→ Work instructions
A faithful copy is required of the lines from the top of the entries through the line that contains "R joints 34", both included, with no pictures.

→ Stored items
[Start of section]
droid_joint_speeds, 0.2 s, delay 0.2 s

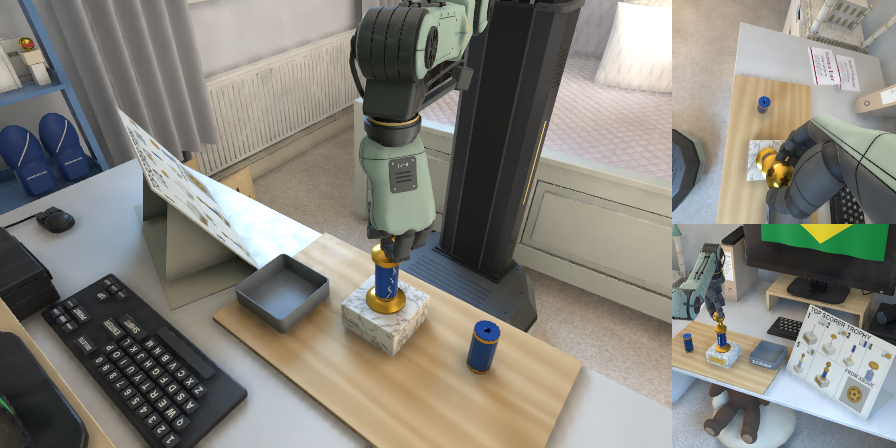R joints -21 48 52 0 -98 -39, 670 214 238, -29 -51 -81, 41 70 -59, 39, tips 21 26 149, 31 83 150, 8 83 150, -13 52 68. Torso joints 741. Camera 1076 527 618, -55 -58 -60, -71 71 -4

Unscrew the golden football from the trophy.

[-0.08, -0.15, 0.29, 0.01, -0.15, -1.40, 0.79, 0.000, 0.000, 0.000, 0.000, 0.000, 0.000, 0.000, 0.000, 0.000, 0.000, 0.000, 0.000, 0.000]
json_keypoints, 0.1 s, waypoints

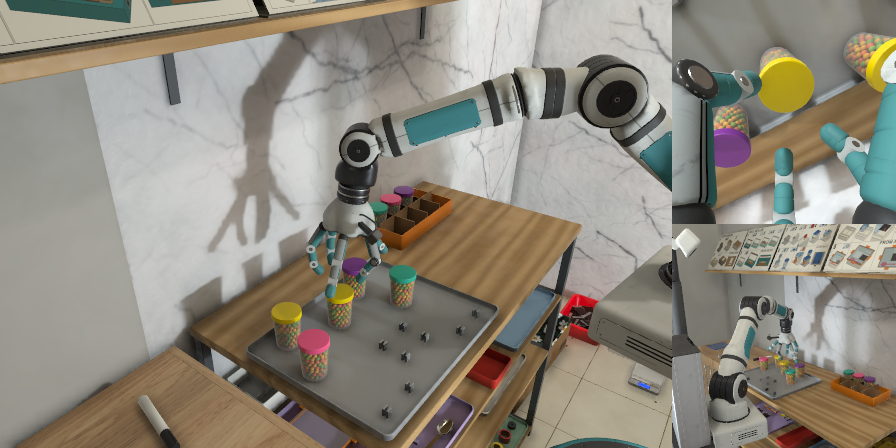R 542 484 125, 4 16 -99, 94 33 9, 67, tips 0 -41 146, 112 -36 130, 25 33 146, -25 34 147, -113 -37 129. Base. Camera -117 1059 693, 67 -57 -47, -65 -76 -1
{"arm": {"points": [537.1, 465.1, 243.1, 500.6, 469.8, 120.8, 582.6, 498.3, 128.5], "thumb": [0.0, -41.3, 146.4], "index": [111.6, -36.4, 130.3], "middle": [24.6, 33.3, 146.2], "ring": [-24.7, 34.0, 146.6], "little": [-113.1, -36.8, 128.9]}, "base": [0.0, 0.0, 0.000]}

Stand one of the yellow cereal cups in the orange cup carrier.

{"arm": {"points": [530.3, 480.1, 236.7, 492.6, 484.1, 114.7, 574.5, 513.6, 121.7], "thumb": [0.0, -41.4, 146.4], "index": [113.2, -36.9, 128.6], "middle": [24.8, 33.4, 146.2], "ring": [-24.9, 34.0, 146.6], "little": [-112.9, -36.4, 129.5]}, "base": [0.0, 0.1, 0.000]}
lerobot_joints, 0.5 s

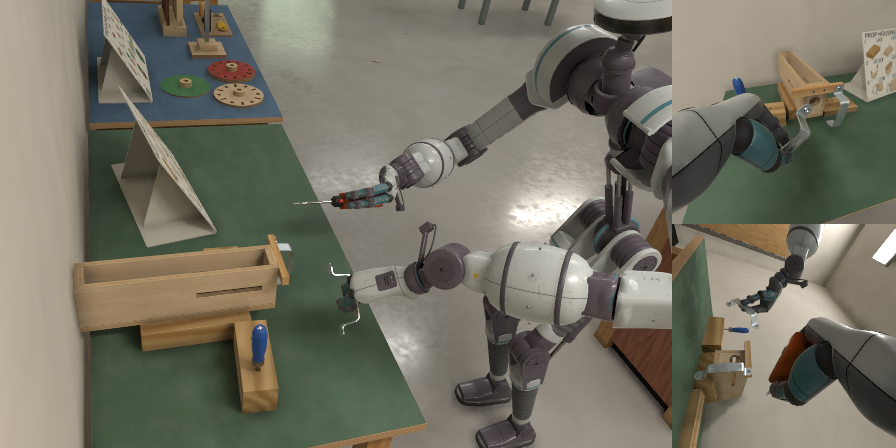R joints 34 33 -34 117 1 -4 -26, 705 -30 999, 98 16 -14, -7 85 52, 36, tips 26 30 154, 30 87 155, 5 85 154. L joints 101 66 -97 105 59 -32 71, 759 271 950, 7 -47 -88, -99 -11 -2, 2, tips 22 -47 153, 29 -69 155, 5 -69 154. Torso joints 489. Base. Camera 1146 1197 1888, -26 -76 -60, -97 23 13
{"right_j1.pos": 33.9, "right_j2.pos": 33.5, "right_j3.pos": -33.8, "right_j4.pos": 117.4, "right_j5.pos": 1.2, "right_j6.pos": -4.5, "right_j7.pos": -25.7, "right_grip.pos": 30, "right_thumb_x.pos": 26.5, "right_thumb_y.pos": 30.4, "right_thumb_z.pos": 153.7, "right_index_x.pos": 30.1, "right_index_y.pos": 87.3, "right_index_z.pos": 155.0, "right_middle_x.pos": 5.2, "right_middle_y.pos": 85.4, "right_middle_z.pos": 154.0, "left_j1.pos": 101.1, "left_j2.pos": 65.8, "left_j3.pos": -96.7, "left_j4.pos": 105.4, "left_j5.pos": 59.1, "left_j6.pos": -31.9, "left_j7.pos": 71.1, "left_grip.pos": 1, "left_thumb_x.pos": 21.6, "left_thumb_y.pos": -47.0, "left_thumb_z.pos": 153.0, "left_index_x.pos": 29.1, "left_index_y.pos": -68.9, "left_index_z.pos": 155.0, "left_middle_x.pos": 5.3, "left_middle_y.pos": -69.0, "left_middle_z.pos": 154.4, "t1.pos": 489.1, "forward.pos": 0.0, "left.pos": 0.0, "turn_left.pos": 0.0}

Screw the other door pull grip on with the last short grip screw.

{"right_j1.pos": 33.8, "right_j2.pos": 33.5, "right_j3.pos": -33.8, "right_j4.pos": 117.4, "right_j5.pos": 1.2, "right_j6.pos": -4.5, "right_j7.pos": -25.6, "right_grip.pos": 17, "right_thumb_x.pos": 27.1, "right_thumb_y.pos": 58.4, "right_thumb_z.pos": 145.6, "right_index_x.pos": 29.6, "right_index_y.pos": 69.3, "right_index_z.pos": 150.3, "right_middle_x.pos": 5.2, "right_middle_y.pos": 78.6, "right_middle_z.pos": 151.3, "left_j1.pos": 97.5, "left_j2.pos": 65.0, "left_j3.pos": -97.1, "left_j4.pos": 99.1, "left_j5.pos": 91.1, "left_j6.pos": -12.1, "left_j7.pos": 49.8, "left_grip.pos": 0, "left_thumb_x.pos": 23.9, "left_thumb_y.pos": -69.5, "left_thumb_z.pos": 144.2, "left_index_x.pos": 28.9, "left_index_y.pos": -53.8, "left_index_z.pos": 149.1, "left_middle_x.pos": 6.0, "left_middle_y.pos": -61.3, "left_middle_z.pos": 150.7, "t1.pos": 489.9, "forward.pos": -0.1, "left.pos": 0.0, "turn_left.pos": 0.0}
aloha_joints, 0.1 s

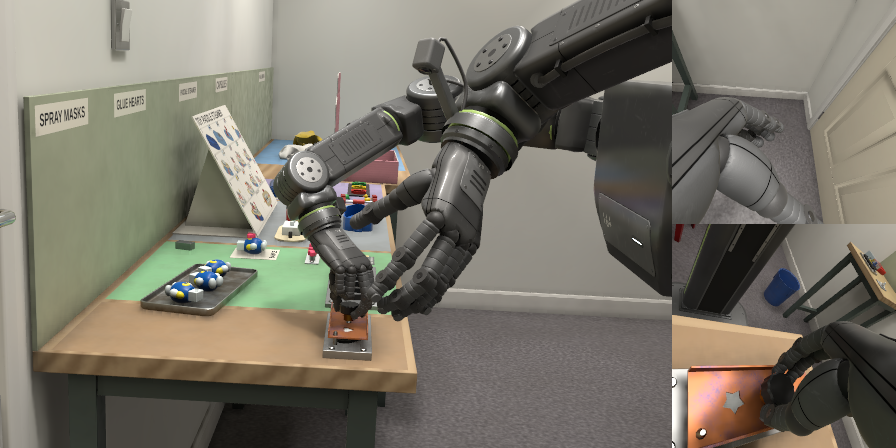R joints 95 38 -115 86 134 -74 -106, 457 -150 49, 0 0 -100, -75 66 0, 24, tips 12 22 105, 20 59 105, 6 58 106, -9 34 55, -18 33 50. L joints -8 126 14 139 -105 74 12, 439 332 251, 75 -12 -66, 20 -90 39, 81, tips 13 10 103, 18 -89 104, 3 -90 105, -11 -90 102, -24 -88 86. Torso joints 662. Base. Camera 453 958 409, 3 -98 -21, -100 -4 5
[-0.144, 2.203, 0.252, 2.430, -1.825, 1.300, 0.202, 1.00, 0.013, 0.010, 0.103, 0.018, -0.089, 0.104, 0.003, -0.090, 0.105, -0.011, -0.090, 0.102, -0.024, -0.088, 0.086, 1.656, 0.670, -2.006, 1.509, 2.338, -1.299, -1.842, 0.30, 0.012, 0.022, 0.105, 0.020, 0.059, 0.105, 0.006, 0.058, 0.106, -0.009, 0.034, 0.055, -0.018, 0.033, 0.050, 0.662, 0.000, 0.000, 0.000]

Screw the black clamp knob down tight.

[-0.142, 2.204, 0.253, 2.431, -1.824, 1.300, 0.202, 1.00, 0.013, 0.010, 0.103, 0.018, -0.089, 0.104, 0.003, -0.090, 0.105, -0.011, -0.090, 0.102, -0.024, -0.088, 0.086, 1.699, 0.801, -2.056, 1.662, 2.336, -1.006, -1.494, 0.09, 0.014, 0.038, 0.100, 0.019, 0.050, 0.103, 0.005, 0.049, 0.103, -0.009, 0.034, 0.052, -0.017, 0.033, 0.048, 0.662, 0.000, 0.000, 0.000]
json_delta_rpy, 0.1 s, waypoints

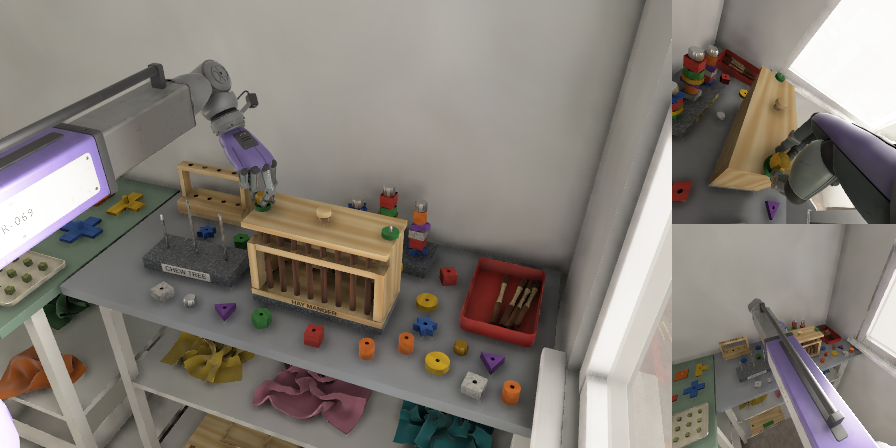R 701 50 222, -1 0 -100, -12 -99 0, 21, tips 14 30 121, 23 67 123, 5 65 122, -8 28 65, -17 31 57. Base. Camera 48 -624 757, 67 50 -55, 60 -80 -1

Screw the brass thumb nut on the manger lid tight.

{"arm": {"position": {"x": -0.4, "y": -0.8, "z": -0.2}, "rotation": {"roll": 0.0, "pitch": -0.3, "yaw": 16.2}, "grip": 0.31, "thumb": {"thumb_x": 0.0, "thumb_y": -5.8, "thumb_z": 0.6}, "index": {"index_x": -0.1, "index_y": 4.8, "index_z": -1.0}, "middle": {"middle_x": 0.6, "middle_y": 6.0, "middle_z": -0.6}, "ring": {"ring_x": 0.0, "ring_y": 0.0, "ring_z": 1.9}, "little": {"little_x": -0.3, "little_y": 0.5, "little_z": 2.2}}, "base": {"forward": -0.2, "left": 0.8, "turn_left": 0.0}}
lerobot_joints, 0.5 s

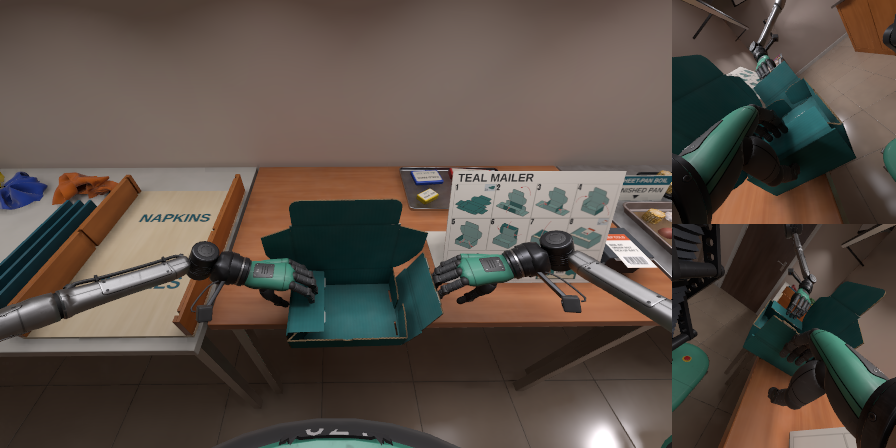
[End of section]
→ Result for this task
droid_joint_speeds, 0.2 s, delay 0.2 s

R joints -21 48 52 0 -98 -39, 670 214 238, -29 -51 -81, 41 70 -59, 39, tips 21 26 149, 31 83 150, 8 83 150, -13 52 68. Torso joints 741. Camera 1076 527 618, -55 -58 -60, -71 71 -4

Unscrew the golden football from the trophy.

[-0.08, -0.15, 0.29, 0.01, -0.15, -1.40, 0.79, 0.000, 0.000, 0.000, 0.000, 0.000, 0.000, 0.000, 0.000, 0.000, 0.000, 0.000, 0.000, 0.000]
json_keypoints, 0.1 s, waypoints

R 542 484 125, 4 16 -99, 94 33 9, 67, tips 0 -41 146, 112 -36 130, 25 33 146, -25 34 147, -113 -37 129. Base. Camera -117 1059 693, 67 -57 -47, -65 -76 -1
{"arm": {"points": [537.1, 465.1, 243.1, 500.6, 469.8, 120.8, 582.6, 498.3, 128.5], "thumb": [0.0, -41.3, 146.4], "index": [111.6, -36.4, 130.3], "middle": [24.6, 33.3, 146.2], "ring": [-24.7, 34.0, 146.6], "little": [-113.1, -36.8, 128.9]}, "base": [0.0, 0.0, 0.000]}

Stand one of the yellow cereal cups in the orange cup carrier.

{"arm": {"points": [530.3, 480.1, 236.7, 492.6, 484.1, 114.7, 574.5, 513.6, 121.7], "thumb": [0.0, -41.4, 146.4], "index": [113.2, -36.9, 128.6], "middle": [24.8, 33.4, 146.2], "ring": [-24.9, 34.0, 146.6], "little": [-112.9, -36.4, 129.5]}, "base": [0.0, 0.1, 0.000]}
lerobot_joints, 0.5 s

R joints 34 33 -34 117 1 -4 -26, 705 -30 999, 98 16 -14, -7 85 52, 36, tips 26 30 154, 30 87 155, 5 85 154. L joints 101 66 -97 105 59 -32 71, 759 271 950, 7 -47 -88, -99 -11 -2, 2, tips 22 -47 153, 29 -69 155, 5 -69 154. Torso joints 489. Base. Camera 1146 1197 1888, -26 -76 -60, -97 23 13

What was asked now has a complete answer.